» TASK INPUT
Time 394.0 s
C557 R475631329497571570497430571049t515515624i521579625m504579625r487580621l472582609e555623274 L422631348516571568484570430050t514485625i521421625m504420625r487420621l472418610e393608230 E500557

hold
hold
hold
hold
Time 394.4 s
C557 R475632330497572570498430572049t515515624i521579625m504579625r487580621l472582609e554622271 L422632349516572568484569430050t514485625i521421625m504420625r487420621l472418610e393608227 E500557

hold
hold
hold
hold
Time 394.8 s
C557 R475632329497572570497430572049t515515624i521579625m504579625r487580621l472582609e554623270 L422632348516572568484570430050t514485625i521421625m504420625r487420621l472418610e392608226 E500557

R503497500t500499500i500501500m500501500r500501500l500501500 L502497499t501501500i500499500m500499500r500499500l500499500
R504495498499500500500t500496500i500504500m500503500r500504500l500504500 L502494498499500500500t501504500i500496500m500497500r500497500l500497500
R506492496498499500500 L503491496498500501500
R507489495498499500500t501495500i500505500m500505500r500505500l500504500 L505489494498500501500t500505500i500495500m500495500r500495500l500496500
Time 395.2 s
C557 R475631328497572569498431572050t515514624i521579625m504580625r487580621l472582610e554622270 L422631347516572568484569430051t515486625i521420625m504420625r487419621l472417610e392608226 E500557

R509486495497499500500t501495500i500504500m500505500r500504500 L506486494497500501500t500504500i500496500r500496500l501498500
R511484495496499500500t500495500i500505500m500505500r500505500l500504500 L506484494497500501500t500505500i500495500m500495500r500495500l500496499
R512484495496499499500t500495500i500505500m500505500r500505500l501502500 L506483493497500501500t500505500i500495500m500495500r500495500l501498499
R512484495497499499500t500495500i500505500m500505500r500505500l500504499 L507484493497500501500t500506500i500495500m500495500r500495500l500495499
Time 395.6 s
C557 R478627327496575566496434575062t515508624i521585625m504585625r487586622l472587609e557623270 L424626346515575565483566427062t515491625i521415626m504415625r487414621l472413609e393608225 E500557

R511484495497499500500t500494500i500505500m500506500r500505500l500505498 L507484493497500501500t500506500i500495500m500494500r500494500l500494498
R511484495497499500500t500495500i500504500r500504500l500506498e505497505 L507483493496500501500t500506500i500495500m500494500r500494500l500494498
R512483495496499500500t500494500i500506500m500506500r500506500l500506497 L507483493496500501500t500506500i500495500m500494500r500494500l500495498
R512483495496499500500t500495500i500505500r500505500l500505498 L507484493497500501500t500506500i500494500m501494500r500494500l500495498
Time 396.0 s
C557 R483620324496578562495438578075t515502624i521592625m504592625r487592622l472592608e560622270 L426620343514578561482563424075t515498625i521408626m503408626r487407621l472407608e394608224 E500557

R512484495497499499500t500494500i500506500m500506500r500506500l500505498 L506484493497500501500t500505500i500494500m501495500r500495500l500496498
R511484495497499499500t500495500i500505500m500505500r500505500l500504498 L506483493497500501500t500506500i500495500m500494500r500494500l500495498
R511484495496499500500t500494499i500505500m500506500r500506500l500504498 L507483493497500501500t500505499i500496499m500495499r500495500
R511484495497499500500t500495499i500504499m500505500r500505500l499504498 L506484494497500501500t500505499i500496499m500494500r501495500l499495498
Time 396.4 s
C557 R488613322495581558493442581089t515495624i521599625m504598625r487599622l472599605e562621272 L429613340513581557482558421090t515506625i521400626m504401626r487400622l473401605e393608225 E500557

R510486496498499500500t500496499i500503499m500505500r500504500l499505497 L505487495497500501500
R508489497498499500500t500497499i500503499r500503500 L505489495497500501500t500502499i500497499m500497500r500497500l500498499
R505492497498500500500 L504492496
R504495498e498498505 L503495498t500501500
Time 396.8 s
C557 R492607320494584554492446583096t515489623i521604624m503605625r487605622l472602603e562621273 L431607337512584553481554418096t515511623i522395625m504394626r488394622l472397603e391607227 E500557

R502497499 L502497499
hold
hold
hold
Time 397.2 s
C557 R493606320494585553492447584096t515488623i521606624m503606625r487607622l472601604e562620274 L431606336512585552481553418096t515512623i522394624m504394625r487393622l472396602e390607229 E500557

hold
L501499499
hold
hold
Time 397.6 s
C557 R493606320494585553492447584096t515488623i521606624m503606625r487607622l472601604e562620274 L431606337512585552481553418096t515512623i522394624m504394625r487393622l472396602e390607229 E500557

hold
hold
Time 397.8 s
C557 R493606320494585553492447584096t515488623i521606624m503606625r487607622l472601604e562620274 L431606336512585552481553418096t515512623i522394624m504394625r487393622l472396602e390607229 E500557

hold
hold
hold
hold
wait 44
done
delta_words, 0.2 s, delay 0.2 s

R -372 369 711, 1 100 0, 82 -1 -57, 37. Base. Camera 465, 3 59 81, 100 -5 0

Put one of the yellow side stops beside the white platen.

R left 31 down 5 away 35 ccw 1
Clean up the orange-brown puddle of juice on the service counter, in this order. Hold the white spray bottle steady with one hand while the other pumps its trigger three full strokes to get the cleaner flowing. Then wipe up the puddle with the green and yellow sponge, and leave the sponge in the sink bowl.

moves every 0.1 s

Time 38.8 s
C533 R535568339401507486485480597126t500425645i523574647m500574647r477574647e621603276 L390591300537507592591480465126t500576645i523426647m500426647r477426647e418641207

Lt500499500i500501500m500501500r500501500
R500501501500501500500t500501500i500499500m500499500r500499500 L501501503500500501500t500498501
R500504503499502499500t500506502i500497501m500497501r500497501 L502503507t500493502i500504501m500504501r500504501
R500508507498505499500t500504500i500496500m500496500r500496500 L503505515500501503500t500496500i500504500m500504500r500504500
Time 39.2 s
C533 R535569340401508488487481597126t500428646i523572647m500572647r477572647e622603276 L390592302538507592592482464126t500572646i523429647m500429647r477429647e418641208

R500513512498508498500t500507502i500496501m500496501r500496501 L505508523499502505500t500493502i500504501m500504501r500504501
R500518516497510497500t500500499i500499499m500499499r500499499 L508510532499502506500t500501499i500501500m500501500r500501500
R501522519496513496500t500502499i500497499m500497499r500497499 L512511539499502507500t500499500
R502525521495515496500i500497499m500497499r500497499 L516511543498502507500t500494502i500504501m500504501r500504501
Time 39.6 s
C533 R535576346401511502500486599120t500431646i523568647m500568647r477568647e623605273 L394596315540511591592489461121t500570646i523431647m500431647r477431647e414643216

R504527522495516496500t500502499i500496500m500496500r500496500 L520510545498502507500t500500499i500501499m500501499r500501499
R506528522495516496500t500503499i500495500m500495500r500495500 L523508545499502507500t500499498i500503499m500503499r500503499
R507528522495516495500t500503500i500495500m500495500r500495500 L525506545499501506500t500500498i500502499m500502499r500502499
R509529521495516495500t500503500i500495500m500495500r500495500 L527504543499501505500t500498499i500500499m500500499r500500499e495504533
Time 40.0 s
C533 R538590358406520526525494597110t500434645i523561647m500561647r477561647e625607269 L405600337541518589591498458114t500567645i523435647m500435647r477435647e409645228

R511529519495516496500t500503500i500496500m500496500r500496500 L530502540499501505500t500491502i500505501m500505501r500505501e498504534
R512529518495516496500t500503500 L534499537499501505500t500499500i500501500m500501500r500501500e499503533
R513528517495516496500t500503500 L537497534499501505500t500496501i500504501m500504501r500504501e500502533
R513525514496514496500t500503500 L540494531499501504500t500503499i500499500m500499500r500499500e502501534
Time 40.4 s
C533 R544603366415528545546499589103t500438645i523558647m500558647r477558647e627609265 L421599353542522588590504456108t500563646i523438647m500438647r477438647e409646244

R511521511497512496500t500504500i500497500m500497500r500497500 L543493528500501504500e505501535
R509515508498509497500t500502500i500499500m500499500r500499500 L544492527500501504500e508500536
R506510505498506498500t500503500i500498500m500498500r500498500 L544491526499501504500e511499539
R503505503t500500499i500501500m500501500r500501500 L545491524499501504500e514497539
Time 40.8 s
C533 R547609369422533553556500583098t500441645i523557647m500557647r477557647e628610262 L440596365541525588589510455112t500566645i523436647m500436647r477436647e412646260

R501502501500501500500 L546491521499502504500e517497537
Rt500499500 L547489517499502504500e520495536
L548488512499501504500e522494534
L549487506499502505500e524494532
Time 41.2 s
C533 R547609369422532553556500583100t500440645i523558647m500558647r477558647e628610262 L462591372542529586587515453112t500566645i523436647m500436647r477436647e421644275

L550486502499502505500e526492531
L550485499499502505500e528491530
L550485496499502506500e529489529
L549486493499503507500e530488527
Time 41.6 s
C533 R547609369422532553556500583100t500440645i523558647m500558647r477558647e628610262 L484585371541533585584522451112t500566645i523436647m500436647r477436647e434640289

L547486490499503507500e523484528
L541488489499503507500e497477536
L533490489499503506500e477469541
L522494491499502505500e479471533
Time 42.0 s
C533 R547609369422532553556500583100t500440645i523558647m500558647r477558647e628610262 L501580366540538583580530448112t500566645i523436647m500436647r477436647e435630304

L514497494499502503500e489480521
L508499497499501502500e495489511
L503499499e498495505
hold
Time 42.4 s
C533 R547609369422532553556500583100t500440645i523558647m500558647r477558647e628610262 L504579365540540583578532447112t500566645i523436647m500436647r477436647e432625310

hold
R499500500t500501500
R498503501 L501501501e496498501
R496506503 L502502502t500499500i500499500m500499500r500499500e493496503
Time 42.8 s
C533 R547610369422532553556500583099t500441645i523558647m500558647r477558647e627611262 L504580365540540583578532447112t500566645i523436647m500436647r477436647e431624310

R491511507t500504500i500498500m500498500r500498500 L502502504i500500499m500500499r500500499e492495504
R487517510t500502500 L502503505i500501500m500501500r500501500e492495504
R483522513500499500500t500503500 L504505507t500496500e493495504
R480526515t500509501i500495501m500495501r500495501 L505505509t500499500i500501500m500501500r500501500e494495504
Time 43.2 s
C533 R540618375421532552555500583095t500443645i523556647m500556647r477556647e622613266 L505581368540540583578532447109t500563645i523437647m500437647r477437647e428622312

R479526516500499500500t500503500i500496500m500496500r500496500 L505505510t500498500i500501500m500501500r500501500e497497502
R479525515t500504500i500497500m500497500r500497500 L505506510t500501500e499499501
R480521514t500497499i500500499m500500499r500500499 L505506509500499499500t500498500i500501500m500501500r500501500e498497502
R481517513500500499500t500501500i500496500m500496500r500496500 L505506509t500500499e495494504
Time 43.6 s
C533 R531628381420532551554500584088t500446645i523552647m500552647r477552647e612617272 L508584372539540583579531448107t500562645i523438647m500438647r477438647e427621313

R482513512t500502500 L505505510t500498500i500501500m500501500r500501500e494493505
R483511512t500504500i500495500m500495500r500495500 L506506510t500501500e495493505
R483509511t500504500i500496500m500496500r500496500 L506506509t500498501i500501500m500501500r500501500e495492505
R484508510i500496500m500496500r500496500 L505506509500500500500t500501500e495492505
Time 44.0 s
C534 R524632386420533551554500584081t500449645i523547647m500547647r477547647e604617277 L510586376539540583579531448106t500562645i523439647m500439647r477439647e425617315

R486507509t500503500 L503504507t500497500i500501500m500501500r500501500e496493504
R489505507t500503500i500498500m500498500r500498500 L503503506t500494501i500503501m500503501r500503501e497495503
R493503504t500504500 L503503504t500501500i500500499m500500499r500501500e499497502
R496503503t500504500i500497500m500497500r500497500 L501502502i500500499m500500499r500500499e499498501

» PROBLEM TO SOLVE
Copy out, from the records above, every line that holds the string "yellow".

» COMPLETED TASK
Put one of the yellow side stops beside the white platen.
Clean up the orange-brown puddle of juice on the service counter, in this order. Hold the white spray bottle steady with one hand while the other pumps its trigger three full strokes to get the cleaner flowing. Then wipe up the puddle with the green and yellow sponge, and leave the sponge in the sink bowl.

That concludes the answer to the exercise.